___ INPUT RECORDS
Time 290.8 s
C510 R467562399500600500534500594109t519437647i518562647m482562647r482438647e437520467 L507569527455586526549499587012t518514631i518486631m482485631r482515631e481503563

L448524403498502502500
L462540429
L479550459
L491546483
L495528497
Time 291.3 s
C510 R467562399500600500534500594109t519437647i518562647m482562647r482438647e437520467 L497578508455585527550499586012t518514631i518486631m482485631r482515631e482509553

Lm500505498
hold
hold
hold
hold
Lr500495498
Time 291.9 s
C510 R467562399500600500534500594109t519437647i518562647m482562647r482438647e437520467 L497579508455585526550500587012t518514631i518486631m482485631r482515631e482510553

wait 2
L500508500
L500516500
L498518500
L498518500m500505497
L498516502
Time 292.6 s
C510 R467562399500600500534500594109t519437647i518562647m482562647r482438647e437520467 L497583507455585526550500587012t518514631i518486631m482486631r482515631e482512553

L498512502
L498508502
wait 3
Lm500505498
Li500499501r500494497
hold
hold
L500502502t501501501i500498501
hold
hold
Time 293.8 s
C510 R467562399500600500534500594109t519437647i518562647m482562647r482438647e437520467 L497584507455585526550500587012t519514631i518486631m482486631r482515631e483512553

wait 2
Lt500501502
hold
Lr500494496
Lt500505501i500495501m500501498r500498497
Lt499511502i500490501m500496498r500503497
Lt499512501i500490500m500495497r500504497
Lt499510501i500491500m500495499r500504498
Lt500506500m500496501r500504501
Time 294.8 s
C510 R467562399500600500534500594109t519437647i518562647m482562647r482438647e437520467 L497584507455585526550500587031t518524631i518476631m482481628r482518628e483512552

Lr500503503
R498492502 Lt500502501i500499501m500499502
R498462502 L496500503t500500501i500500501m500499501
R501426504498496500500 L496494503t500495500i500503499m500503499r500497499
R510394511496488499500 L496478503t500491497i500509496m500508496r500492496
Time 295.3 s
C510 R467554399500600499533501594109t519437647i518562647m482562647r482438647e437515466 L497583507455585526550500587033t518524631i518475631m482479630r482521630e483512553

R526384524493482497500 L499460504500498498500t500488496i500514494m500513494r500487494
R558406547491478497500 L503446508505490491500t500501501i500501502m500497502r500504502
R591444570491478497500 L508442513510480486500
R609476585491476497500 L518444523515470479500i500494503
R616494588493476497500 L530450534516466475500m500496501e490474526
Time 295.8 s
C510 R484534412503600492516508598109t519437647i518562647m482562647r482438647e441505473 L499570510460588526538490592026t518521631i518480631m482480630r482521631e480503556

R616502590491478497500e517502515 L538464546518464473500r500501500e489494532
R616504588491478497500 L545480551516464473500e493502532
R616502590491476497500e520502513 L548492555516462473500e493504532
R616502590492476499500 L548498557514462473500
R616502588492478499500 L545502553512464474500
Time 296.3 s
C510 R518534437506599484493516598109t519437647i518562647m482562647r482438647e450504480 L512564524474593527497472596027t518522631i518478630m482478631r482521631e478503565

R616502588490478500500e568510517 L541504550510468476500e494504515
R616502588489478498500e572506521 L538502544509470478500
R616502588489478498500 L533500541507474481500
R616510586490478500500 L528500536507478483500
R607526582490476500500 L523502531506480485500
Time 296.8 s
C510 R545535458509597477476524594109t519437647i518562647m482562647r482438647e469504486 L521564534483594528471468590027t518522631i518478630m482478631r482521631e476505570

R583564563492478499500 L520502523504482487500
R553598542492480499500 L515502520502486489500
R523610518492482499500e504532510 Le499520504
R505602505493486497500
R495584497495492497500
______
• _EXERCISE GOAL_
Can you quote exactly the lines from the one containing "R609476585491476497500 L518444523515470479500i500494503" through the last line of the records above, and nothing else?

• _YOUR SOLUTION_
R609476585491476497500 L518444523515470479500i500494503
R616494588493476497500 L530450534516466475500m500496501e490474526
Time 295.8 s
C510 R484534412503600492516508598109t519437647i518562647m482562647r482438647e441505473 L499570510460588526538490592026t518521631i518480631m482480630r482521631e480503556

R616502590491478497500e517502515 L538464546518464473500r500501500e489494532
R616504588491478497500 L545480551516464473500e493502532
R616502590491476497500e520502513 L548492555516462473500e493504532
R616502590492476499500 L548498557514462473500
R616502588492478499500 L545502553512464474500
Time 296.3 s
C510 R518534437506599484493516598109t519437647i518562647m482562647r482438647e450504480 L512564524474593527497472596027t518522631i518478630m482478631r482521631e478503565

R616502588490478500500e568510517 L541504550510468476500e494504515
R616502588489478498500e572506521 L538502544509470478500
R616502588489478498500 L533500541507474481500
R616510586490478500500 L528500536507478483500
R607526582490476500500 L523502531506480485500
Time 296.8 s
C510 R545535458509597477476524594109t519437647i518562647m482562647r482438647e469504486 L521564534483594528471468590027t518522631i518478630m482478631r482521631e476505570

R583564563492478499500 L520502523504482487500
R553598542492480499500 L515502520502486489500
R523610518492482499500e504532510 Le499520504
R505602505493486497500
R495584497495492497500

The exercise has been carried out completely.